И только когда Ник иронически усмехнулся и прибавил, что фотоаппарат, который был при нем тогда, так никогда и не был найден, до Лари дошло, что именно он хотел сказать ей.

Она повернулась и недоверчиво посмотрела на него.

– Неужели ты действительно думаешь?..

– Им не хотелось снова увидеть все это на фотографиях. Особенно самих себя. И они боялись их публикации.

Они приближались к вершине холма, и Лари увидела впереди широкую фигуру человека, который неподвижно стоял за тончайшим занавесом падающего снега. В голове у нее мелькнула дикая мысль, что кто-то, возможно, все еще преследует Ника, чтобы заставить его умолкнуть навсегда, и страх пронзил ее, словно молния. Но потом она поняла, что это всего лишь статуя основателя род-айлендской колонии Роджера Уильямса, отмечавшая самую высокую точку парка. И все же события, о которых рассказал Ник, потрясти ее.

– А что случилось с другими солдатами из того патруля?

– Не знаю. Если их не ранило, значит, они завершили свой обход и направились домой.

– И это все? Ты не стал выдвигать никаких обвинений?

– Честно говоря, Лари, у меня не было никаких доказательств, чтобы опровергнуть официальную версию. Может быть, поэтому я и оказался в госпитале, хотя никто представить себе не мог, что я выживу.

Весь ужас и жестокость происшедшего с новой силой нахлынули на Лари, и ей захотелось утешить его. Она прижалась к нему и обхватила его руками.

– Как это ужасно для тебя, Ник! Мне так жаль…

– Тебе? А о чем тебе жалеть?

– Что ты страдал… что я сердилась на тебя…

Но Лари не смогла сказать ему самого главного, что она не способна испытывать к нему такие чувства, которых он ждет от нее.
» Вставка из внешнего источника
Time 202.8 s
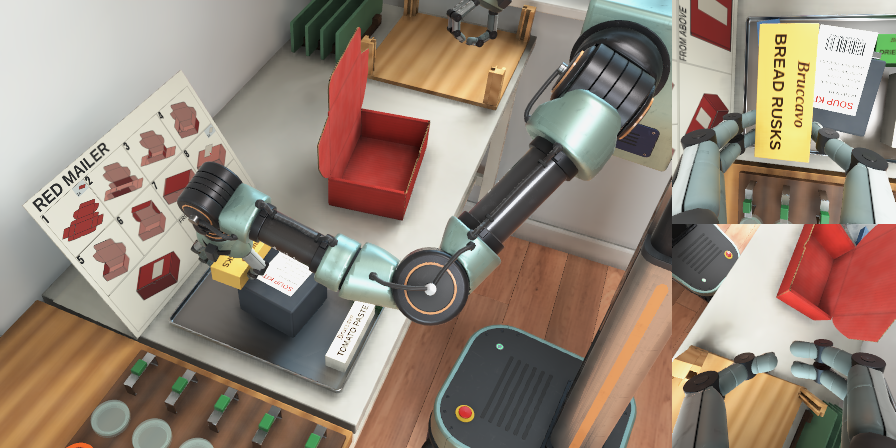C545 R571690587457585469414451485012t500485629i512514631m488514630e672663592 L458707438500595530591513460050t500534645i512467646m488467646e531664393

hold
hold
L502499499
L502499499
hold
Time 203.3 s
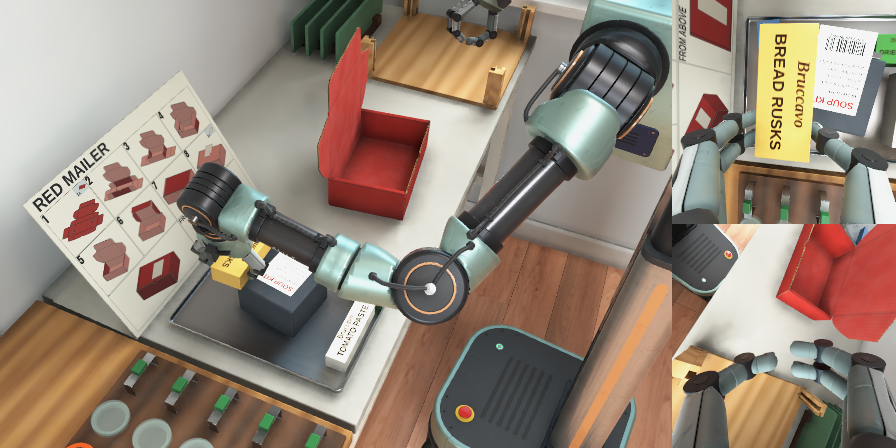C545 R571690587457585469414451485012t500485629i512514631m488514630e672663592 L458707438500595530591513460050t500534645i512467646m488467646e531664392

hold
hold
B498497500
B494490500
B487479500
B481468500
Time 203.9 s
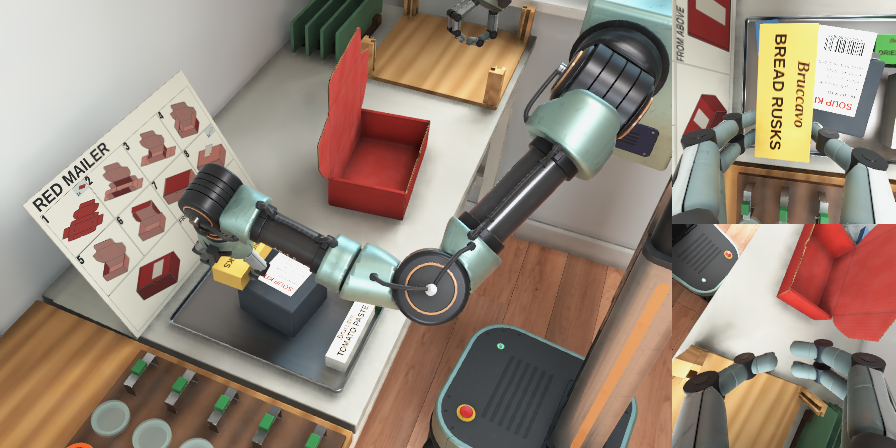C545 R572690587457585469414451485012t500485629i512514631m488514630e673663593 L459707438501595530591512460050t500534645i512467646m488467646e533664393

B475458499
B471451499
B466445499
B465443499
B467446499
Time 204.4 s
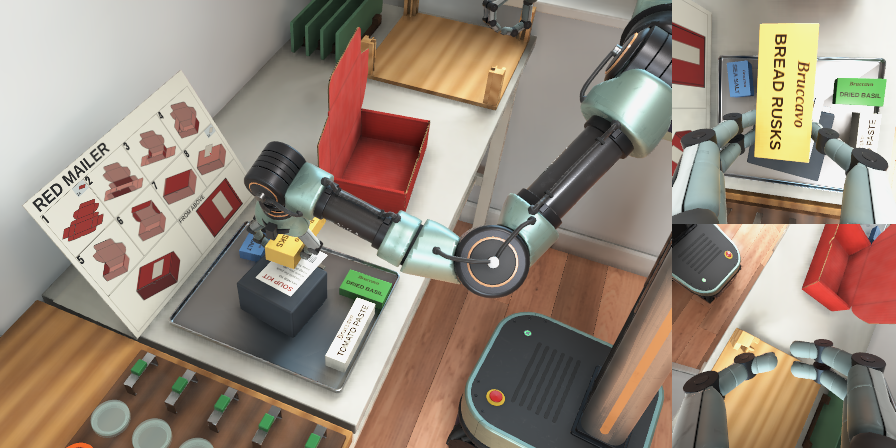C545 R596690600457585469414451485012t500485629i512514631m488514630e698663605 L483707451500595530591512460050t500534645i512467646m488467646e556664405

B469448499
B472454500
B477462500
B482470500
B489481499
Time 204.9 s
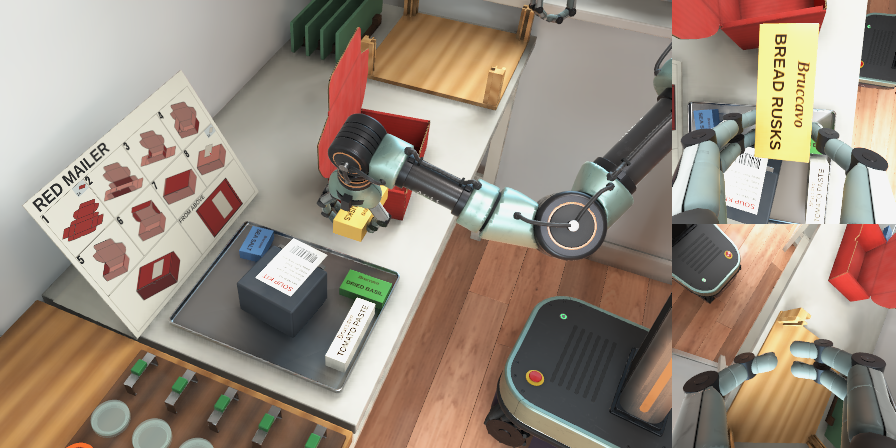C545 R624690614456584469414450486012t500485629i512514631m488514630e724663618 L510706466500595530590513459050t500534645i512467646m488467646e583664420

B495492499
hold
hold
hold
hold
Его рука гладила ее волосы.

– Я поступил неправильно, не дав тебе знать об этом раньше. Но даже выйдя из комы, я еще долго, очень долго оставался развалиной – нечеткое зрение, частичная глухота. Я не хотел, чтобы ты жалела меня, чтобы это стало частью наших с тобой отношений. Я боялся встречаться с тобой, пока снова не буду в порядке. На это ушло много времени. Пару лет я выполнял случайные работы – только для того, чтобы укрепить здоровье, – и путешествовал, чтобы продолжать заниматься фотографией. И вот теперь я выздоровел – на сто процентов.

– Это же просто чудесно, Ник!

И она быстро поцеловала его.

– Я мечтал об этом!

Когда Ник снова наклонился к ее губам, Лари не смогла отказать ему. И нежное тепло, которое она ощутила одновременно с прохладными прикосновениями снежных хлопьев, опускающихся на ее щеки и брови, было более приятным, чем она ожидала.

– Это даже лучше, чем в мечтах! – тихо произнес он.

– Ник, я ужасно счастлива, что ты вернулся и полностью поправился. Но все это не так…

– Я знаю. Тяжело, когда на тебя сваливаются вот так неожиданно, словно гром среди ясного неба. Но я пришел не для того, чтобы предъявить какие-нибудь требования, Лари. У меня все в порядке, и я не нуждаюсь в любви или сочувствии, чтобы выздороветь. Мне нужно было только увидеть тебя. Если не воссоединиться там, где мы расстались, то хотя бы начать все заново.